If i want to see their actual hex values, I can either use hexlify to see them as two-character hex (the way I did it above is my preferred way of seeing this, but also using : as the separator is convenient. Or I can print their actual numerical values (first as decimal, second as hexadecimal strings).

There's nothing funny going on, bytes are just bytes, the only perhaps surprising thing is that printing a bytearray will not escape printable characters.

(One annoying thing in Python is that hexlify returns a bytes, if the input is bytes, hence why we call decode to convert it to str. Unfortunate historical accident in Python. They fixed this when they added bytes.hex (but unfortunately we do not support that in MicroPython... see https://github.com/micropython/micropython/pull/7539).

Re: bits to bytes

Posted: Tue Jun 28, 2022 6:00 am
by KJM
thnx. When I google 'escape' I got a lot of stuff about 'escape characters' but I don't think that's what you're referring too? Can you explain 'escape' in this context?

Re: bits to bytes

Posted: Tue Jun 28, 2022 3:08 pm
by jimmo
KJM wrote:
Tue Jun 28, 2022 6:00 am
Can you explain 'escape' in this context?
Yes I mean escape characters -- in Python (like C, Java, etc), the backslash is the escape character. It indicates the start of a sequence to let you tell the compiler exactly what character you want -- useful if that character isn't printable. So for example \n for newline (which is the byte value 10 in decimal, or 0x0a in hex).
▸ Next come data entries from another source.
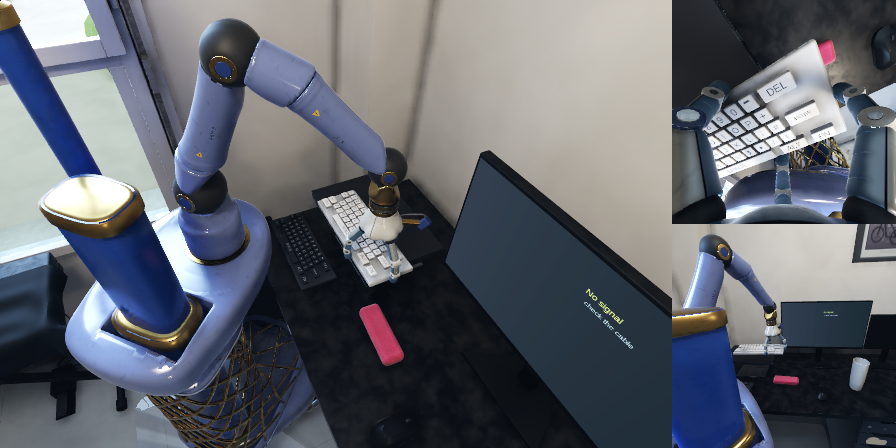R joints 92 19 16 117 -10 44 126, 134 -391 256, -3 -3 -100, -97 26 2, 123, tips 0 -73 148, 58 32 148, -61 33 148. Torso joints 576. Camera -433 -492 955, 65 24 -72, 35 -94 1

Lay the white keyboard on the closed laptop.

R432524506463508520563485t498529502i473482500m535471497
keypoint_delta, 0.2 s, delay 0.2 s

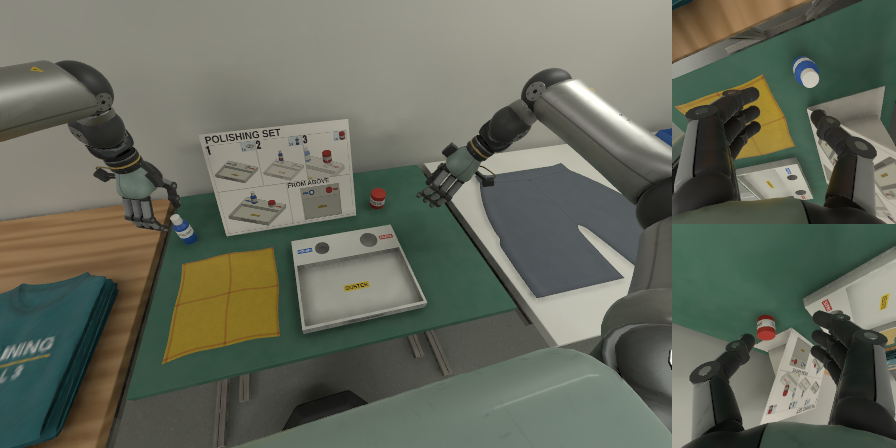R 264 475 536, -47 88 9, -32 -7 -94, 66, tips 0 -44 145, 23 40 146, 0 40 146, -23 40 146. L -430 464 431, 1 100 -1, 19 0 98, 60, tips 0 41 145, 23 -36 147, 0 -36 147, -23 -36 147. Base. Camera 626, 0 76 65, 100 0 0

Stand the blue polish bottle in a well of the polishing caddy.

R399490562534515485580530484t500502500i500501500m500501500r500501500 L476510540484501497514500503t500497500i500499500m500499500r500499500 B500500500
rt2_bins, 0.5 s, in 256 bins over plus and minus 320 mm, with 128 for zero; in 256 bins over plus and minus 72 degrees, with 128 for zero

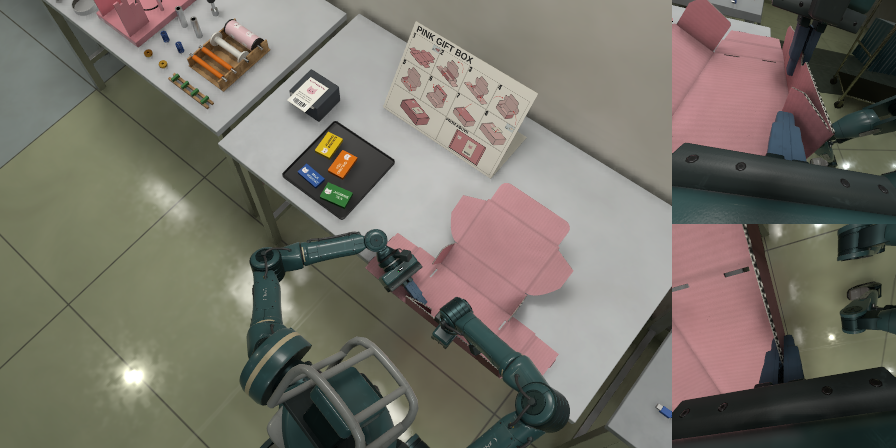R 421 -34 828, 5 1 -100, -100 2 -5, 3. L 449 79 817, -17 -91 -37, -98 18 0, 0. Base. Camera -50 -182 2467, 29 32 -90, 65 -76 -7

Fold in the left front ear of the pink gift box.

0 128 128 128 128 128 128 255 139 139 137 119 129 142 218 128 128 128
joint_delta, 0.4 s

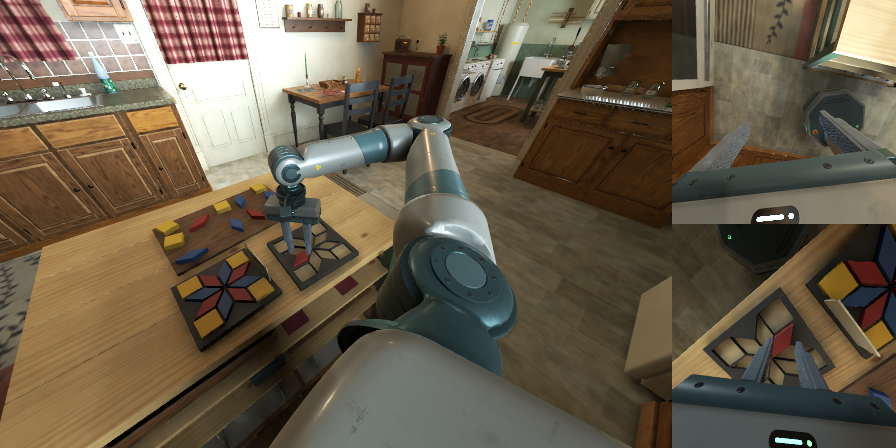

In Python, \xXX lets you specify the hexadecimal byte value. "\x0a" is equivalent to "\n". Or like in the previous example, "\x50" is the same as "P".

This is why when you print a string containing an unprintable character, it turns it into this format as a convenience -- you can copy and paste it in as a string literal and the compiler will understand it.

(Other languages have a different escape character... for example, %20 in a URL means hex 20, which is space.)